Although De Groote et al. (2) did provide a schematic of the inductive plethysmographic transducer in their Fig. 7 as the basis for the mathematical model, their single example of actual data from a 4-mo-old baby used an unvalidated example of this technology, i.e., "The inductive belts were incorporated in a pajama. ..." We believe that such an arrangement has the potential to distort the sinusoidal layout of the inductive plethysmographic transducer, thereby altering output linearity because of mutual coupling of self-inductance caused by a more square than sinusoidal shape of the coils of the stand-alone transducer. Of course, this situation may not have occurred; however, the authors should have been explicit on this point and have validated both the piezoelectric and inductive plethysmographic transducers applied to the body.

In conclusion, we do not believe that the theoretical evidence, unaccompanied by actual data, presented by De Groote et al. (2) justifies their warning against the use of the inductive plethysmographic sensor for the evaluation of thoracoabdominal asynchrony. Nor do we believe that the piezoelectric sensor was sufficiently tested as a reliable respiratory sensor to be utilized as a standard for comparison to inductive plethysmographic technology.

	ACKNOWLEDGEMENTS

Conflict of interest disclosure: Marvin A. Sackner is Chief Executive Officer of Non-Invasive Monitoring Systems and owns 52% of its shares. No funding sources supported the writing of this letter.

	REFERENCES

1.   Adams, JA, Zabaleta IA, Stroh D, and Sackner MA. Measurement of breath amplitudes: comparison of three noninvasive respiratory monitors to integrated pneumotachograph. Pediatr Pulmonol 16: 254-258, 1993[Web of Science][Medline].

2.   De Groote, A, Verbandt Y, Paiva M, and Mathys P. Measurement of thoracoabdominal asynchrony: importance of sensor sensitivity to cross section deformations. J Appl Physiol 88: 1295-1302, 2000[Abstract/Free Full Text].

3.   Martinot-Lagarde, P, Sartene R, Mathieu M, and Durand G. What does inductance plethysmography really measure? J Appl Physiol 64: 1749-1756, 1988[Abstract/Free Full Text].

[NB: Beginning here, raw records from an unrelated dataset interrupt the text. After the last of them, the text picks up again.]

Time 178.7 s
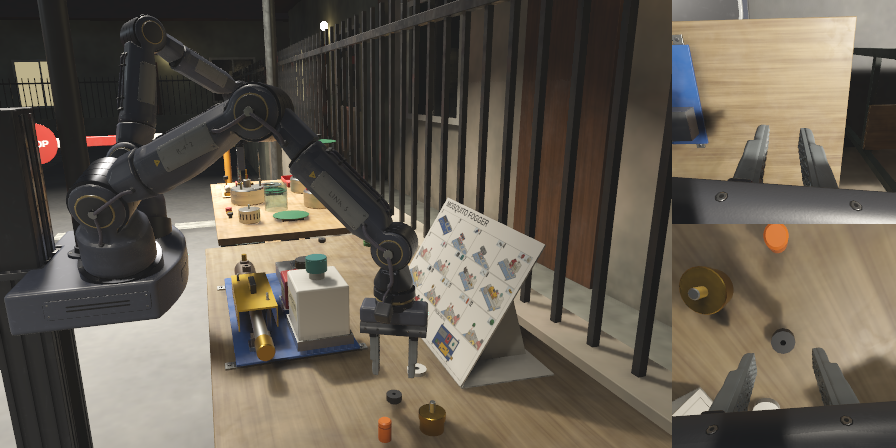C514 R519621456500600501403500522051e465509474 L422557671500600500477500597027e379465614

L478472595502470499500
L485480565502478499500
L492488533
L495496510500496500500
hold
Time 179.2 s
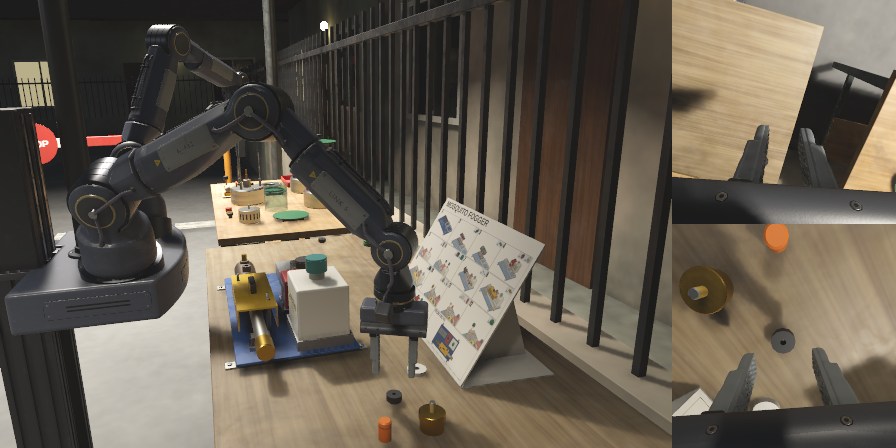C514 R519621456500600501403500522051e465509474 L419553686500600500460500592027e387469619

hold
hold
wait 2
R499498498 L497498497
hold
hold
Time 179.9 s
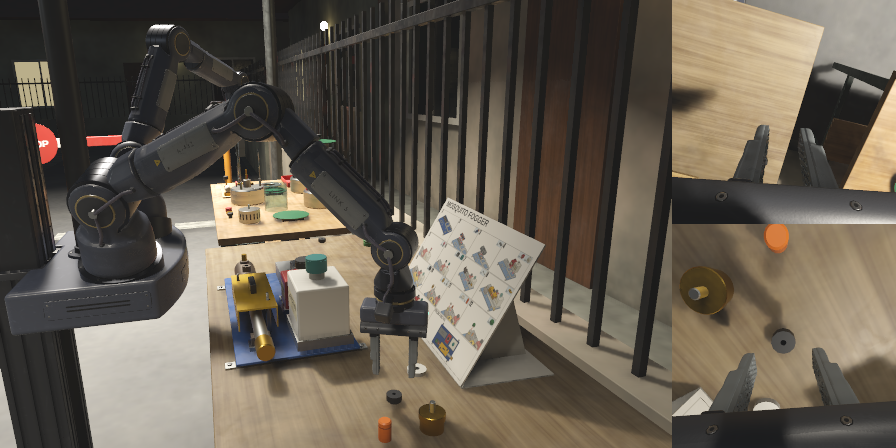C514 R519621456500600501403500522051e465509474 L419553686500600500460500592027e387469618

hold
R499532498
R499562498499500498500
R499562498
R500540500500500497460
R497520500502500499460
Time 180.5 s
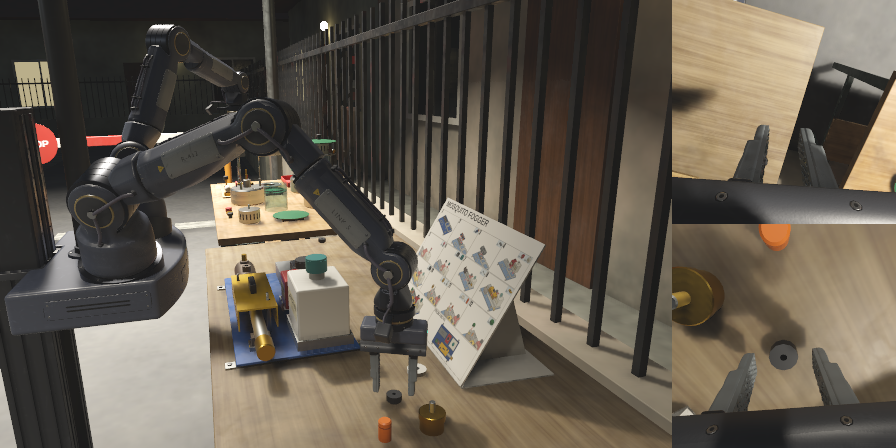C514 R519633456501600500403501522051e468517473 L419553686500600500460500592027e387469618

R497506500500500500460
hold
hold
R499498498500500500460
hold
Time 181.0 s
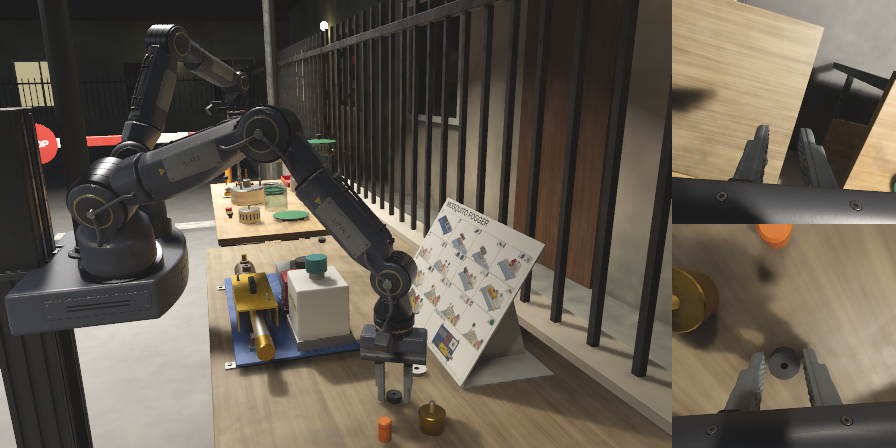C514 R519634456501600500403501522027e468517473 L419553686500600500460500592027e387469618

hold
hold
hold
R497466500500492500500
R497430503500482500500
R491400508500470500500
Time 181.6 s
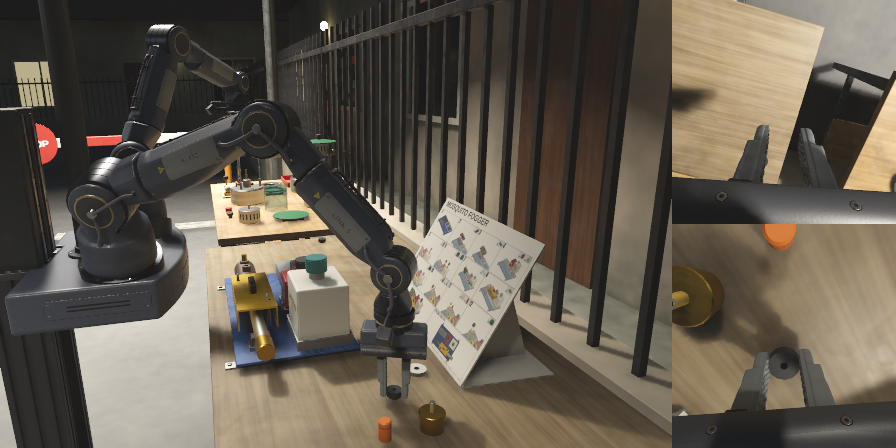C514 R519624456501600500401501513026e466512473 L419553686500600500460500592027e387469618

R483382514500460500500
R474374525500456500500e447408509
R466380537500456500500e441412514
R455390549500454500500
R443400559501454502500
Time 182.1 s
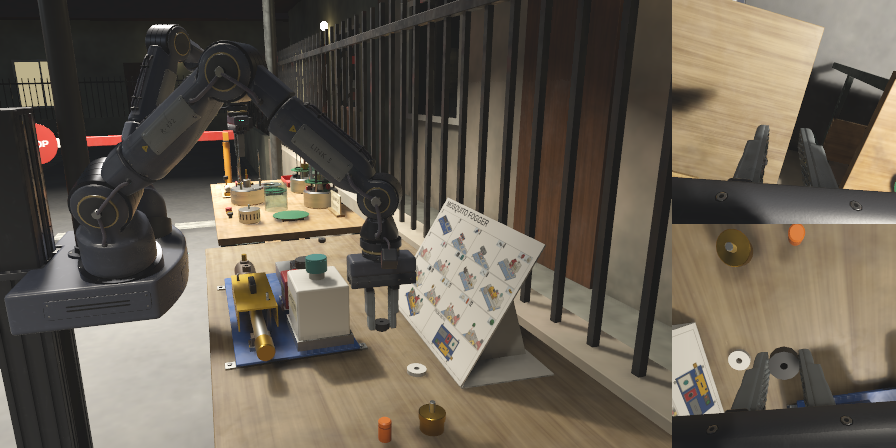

4.   Sackner, MA, and Krieger BP. Non-invasive respiratory monitoring. In: Heart-Lung Interactions in Health and Disease, edited by Scharf SM, and Cassidy SS.. New York: Marcel Dekker, 1989, p. 663-805.

5.   Watson, HL, Poole DA, and Sackner MA. Accuracy of respiratory inductive plethysmographic cross-sectional areas. J Appl Physiol 65: 306-308, 1988[Abstract/Free Full Text].

Marvin A Sackner,

Jose A. Adams, Mt. Sinai Medical Center and Non-Invasive Monitoring Systems Miami Beach, FL 33139 E-mail: Artchive{at}msn.com

	REPLY

To the Editor: Sackner and Adams express criticisms that are the results of a misinterpretation of our paper (2). As indicated in the title, we studied the importance of sensor choice for the measurement of thoracoabdominal asynchrony, not for the evaluation of breath volume. Hence, the review of noninvasive respiratory monitoring, which is quoted by Sackner and Krieger (5), is irrelevant to our study. Our mathematical model has been validated by bench testing (1). In contrast to Watson et al. (7), we performed not only static, but also dynamic, tests in a physiological range. Because the analysis in our paper is based on a well-established theory (3, 4), we did not find it necessary to include its experimental validation. If Sackner and Adams had read our paper carefully, they would not have stated that we utilized piezoelectric strain gauges as a standard of comparison to inductive plethysmography. In the article, we consider strain gauges in general, as a class of sensors designed to be selectively sensitive to elongation. Specific piezoelectric strain gauges are used only for the introduction example, which induced the hypothesis of the study. Concerning the sensors used in the introductory example, their gain and phase characteristics, with respect to frequency as well as their sensitivity to perimeter changes, were obviously evaluated (1).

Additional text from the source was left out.